Réflexion coranique n° 520 : Āyat 2:183 – Un chemin intemporel vers la piété

Bismillah.

يَا أَيُّهَا الَّذِينَ آمَنُوا كُتِبَ عَلَيْكُمُ الصِّيَامُ كَمَا كُتِبَ عَلَى الَّذِينَ مِن قَبْلِكُمْ لَعَلَّكُمْ تَتَّقُونَ

 Ô vous qui avez cru ! On vous a prescrit aṣ-Ṣiyam comme on l’a prescrit à ceux d’avant vous, ainsi atteindrez-vous la piété

Sūrat al-Baqarah No. 2, Āyat 183

Le verset ci-dessus de la sourate al-Baqarah est bien connu et souvent cité dans le contexte de l’obligation du jeûne pendant le mois sacré du Ramadan. Il souligne deux points essentiels : le jeûne était également prescrit dans les traditions religieuses antérieures et son but ultime est de cultiver la piété (taqwā).

Pour mieux comprendre la profondeur de ce verset, examinons ses termes clés. Le mot kutiba est un verbe passif dérivé de la racine kataba, qui signifie communément « écrire ». Cependant, dans divers versets coraniques, il est utilisé comme kināyah (métonymie) pour désigner un décret divin. Par exemple, dans la sourate al-Mujādilah, verset 21 (Q 58:21), il fait référence à un commandement précis d’Allah, tandis que dans ce verset, il désigne une obligation imposée aux croyants. Le terme siyām (jeûne) provient d’une racine arabe signifiant « s’abstenir », en particulier de quelque chose de naturellement désirable. Dans son usage préislamique, ce mot dépassait le simple fait de s’abstenir de nourriture et de boisson. Par exemple, dans l’histoire de Dame Maryam (a), il lui est ordonné d’entreprendre un jeûne (sawm) sous la forme d’un vœu de silence :

فَإِمَّا تَرَيِنَّ مِنَ الْبَشَرِ أَحَدًا فَقُولِي إِنِّي نَذَرْتُ لِلرَّحْمَٰنِ صَوْمًا فَلَنْ أُكَلِّمَ الْيَوْمَ إِنسِيًّا
Si tu vois quelqu’un d’entre les humains, dis [lui :] « Assurément, j’ai voué un jeûne au Tout Miséricordieux : je ne parlerai donc aujourd’hui à aucun être humain » (Q19 :26)
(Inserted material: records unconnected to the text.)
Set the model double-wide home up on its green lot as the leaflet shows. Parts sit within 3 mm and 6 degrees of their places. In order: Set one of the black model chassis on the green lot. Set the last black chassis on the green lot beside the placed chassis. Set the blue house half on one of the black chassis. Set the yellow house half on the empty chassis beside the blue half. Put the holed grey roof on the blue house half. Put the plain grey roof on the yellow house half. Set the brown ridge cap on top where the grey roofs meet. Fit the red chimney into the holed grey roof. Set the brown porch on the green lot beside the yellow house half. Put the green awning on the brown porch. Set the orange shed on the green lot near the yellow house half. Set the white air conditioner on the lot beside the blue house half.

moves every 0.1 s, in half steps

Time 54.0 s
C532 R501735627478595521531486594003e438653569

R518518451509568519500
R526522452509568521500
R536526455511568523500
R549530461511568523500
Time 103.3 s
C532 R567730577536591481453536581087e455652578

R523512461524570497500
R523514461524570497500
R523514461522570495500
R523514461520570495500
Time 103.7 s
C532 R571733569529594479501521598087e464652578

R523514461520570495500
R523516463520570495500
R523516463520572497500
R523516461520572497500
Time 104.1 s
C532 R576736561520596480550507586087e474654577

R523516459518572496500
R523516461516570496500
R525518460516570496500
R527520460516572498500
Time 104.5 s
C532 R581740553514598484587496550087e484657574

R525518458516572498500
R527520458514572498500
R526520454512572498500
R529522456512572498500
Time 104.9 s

Ainsi, l’essence du jeûne ne réside pas seulement dans la privation physique, mais plutôt dans un renoncement conscient aux plaisirs terrestres pour un but supérieur.
Ce verset coranique révèle également une réalité profonde : le jeûne, dans son sens plus large de maîtrise de soi, a longtemps été un chemin vers l’élévation spirituelle. L’étude d’autres traditions religieuses le confirme :

  • Christianisme : Le Carême est une période de 40 jours de jeûne, de prière et de pénitence avant Pâques. De nombreux chrétiens s’abstiennent de viande, de produits laitiers et de tout plaisir personnel pendant cette période.
  • Judaïsme : Yom Kippour, le Jour du Grand Pardon, est un jeûne de 25 heures marqué par une abstinence totale de nourriture et de boisson en guise de repentir.
  • Hindouisme, bouddhisme et jaïnisme : Ces traditions mettent également l’accent sur le jeûne comme moyen de purification, avec des pratiques telles que l’Ekadashi, le Navaratri et le jeûne rigoureux des moines jaïns.

Ces pratiques répandues soulignent que le jeûne n’est pas un simple rituel : c’est une inclination humaine intemporelle vers la discipline et la purification. Au-delà des traditions religieuses, la nature innée de l’homme confirme également cette vérité. En cherchant à s’élever spirituellement, il réalise instinctivement la nécessité de réfréner ses désirs. Le monde, avec toutes ses séductions, peut le distraire de sa véritable raison d’être. En jeûnant, il reprend le contrôle de son corps et oriente son âme vers un but supérieur. L’Imam Ali (a) décrit magnifiquement les effets spirituels du jeûne : afin d’offrir la paix à leurs membres, d’installer la peur dans leur regard, de rendre leur esprit humble, de leur donner de l’humilité dans le cœur et de les affranchir de toute arrogance. (Nahj al-Balāghah, Sermon 192). 

Le jeûne est donc un terrain d’entraînement, où le corps est discipliné et l’âme purifiée.

Alors que nous entrons dans la seconde moitié du mois de Ramadan, nous demandons à Allah de nous aider à apprécier cette opportunité divine. Qu’Il nous accorde la capacité de jeûner de manière à ce que nous puissions atteindre la maîtrise de soi, la taqwā et une véritable proximité avec Lui.

Resources: ‘Allāmah Tabātabā’ī, Al-Mīzān.